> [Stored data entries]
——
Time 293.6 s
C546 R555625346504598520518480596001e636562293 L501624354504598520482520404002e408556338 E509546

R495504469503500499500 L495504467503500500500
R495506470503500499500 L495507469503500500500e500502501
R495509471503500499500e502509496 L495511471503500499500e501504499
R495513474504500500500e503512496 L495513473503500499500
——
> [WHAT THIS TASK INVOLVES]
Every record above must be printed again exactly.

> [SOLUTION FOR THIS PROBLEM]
Time 293.6 s
C546 R555625346504598520518480596001e636562293 L501624354504598520482520404002e408556338 E509546

R495504469503500499500 L495504467503500500500
R495506470503500499500 L495507469503500500500e500502501
R495509471503500499500e502509496 L495511471503500499500e501504499
R495513474504500500500e503512496 L495513473503500499500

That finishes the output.